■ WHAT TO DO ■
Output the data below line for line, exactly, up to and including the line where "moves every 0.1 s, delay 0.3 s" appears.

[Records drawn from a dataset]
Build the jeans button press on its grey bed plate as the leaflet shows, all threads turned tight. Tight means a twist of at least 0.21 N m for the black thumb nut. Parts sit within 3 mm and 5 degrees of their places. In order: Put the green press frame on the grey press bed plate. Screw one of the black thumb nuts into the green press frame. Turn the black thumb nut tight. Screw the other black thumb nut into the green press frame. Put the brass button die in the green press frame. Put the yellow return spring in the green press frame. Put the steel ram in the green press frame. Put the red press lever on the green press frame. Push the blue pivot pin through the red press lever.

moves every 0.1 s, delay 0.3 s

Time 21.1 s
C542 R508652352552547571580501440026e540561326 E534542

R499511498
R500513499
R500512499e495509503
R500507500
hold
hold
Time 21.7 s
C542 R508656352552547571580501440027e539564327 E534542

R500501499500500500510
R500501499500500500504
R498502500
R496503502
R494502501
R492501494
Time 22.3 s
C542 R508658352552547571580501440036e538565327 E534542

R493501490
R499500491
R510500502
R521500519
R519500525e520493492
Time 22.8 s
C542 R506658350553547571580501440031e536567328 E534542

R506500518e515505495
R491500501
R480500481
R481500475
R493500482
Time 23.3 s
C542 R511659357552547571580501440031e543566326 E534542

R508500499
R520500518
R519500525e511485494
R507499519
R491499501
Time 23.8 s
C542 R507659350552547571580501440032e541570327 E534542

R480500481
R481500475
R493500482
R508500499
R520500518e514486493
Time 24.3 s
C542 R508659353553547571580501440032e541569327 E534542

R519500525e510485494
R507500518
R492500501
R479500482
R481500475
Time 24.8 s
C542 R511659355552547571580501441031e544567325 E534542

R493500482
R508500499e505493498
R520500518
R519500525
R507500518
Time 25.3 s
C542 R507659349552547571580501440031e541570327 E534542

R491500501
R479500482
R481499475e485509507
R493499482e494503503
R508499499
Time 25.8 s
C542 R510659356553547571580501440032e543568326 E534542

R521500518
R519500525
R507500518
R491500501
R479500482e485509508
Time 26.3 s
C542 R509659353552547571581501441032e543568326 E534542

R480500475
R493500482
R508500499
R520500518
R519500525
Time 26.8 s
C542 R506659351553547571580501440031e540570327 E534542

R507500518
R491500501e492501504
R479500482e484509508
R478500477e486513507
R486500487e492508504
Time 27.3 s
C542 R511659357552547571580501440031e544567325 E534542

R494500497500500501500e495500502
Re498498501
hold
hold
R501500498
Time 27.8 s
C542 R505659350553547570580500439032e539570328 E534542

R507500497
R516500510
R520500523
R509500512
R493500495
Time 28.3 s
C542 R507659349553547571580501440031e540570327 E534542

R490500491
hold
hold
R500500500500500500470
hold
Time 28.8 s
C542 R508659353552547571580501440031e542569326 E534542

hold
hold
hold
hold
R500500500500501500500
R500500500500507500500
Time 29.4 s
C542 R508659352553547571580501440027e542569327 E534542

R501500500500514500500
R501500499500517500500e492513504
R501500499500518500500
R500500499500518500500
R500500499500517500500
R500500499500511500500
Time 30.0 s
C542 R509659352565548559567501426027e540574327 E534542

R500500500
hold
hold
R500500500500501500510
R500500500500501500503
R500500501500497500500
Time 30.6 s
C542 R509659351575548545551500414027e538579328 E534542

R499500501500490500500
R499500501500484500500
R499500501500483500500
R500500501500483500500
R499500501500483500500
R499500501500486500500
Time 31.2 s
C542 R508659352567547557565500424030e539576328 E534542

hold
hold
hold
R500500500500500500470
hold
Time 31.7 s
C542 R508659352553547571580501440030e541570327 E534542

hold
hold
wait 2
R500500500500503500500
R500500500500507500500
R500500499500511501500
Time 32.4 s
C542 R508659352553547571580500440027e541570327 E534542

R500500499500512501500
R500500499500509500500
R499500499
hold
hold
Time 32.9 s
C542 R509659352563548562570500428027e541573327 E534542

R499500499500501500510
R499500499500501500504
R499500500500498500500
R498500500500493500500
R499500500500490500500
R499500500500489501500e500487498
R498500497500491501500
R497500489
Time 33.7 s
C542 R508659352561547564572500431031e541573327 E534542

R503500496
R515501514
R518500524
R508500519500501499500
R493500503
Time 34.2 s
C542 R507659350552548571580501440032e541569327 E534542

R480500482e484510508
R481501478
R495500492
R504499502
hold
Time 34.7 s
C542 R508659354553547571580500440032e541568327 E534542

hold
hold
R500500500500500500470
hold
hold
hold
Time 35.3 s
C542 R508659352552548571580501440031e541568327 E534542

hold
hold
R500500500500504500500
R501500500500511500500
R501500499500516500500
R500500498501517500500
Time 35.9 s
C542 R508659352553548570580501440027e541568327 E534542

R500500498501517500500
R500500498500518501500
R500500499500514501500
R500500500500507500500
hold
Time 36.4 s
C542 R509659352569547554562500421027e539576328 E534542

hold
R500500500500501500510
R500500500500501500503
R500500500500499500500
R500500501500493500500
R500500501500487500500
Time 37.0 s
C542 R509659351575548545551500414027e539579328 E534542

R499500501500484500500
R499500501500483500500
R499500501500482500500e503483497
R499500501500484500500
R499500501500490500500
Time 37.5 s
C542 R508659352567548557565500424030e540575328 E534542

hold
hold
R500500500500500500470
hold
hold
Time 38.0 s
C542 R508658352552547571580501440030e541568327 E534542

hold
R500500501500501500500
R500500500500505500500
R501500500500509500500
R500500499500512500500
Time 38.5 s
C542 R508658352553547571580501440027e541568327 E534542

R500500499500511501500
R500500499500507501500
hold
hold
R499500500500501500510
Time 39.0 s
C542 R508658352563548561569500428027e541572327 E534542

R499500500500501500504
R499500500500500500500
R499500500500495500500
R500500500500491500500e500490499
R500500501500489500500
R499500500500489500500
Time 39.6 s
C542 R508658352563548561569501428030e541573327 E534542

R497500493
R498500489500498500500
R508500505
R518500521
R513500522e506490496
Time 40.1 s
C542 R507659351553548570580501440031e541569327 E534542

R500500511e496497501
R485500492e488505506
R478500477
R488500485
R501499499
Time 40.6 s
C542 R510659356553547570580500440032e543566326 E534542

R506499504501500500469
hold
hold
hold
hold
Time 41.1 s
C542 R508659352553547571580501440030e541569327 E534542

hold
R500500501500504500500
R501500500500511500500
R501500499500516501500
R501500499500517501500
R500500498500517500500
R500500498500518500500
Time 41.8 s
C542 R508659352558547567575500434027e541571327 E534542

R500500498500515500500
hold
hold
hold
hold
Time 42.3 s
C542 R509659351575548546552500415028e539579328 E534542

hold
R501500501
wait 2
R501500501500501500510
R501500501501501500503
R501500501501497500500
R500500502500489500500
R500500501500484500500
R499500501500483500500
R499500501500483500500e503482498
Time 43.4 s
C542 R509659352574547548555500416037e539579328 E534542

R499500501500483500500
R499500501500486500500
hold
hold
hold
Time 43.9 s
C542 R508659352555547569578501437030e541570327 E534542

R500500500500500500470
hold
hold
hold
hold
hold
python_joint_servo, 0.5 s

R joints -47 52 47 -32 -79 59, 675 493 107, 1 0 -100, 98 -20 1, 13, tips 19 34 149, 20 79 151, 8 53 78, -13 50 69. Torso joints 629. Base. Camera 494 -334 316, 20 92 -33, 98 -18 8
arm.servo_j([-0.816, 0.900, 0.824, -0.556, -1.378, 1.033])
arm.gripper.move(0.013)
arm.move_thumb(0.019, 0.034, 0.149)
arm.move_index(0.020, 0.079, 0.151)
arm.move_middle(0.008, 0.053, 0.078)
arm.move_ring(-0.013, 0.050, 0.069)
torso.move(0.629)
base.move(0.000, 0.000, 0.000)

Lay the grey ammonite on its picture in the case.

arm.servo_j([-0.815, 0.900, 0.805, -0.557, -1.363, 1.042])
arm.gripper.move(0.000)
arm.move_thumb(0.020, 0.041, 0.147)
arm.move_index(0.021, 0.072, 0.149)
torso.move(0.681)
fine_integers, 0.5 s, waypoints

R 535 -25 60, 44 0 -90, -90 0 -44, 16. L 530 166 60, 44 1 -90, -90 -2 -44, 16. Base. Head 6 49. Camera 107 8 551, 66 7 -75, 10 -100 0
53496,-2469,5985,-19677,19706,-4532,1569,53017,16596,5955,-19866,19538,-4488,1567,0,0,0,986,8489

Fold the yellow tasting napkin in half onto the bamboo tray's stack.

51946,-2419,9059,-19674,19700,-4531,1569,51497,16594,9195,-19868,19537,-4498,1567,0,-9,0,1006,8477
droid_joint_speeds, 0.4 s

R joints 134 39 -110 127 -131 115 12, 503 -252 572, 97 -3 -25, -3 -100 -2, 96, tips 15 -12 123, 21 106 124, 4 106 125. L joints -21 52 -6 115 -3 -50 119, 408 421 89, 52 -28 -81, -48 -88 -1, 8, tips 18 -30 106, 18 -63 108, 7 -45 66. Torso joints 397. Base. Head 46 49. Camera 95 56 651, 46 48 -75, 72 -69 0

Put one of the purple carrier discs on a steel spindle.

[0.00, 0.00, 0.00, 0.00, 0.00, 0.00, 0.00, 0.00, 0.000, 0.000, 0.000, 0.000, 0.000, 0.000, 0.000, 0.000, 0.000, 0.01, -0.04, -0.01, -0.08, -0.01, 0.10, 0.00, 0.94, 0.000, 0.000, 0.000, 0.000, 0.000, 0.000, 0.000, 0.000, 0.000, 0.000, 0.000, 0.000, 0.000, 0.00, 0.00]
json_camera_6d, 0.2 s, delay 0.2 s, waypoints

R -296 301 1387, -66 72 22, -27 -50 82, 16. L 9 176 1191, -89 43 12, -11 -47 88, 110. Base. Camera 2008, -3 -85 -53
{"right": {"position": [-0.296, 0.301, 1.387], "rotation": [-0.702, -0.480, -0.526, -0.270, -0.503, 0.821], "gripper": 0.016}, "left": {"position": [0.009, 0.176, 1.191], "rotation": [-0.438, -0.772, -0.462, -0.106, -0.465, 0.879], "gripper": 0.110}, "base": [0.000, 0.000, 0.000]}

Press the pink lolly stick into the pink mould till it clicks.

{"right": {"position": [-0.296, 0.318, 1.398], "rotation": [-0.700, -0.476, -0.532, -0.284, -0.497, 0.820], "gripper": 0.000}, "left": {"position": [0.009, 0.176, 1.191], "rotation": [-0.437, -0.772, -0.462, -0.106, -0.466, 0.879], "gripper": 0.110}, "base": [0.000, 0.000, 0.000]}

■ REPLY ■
Build the jeans button press on its grey bed plate as the leaflet shows, all threads turned tight. Tight means a twist of at least 0.21 N m for the black thumb nut. Parts sit within 3 mm and 5 degrees of their places. In order: Put the green press frame on the grey press bed plate. Screw one of the black thumb nuts into the green press frame. Turn the black thumb nut tight. Screw the other black thumb nut into the green press frame. Put the brass button die in the green press frame. Put the yellow return spring in the green press frame. Put the steel ram in the green press frame. Put the red press lever on the green press frame. Push the blue pivot pin through the red press lever.

moves every 0.1 s, delay 0.3 s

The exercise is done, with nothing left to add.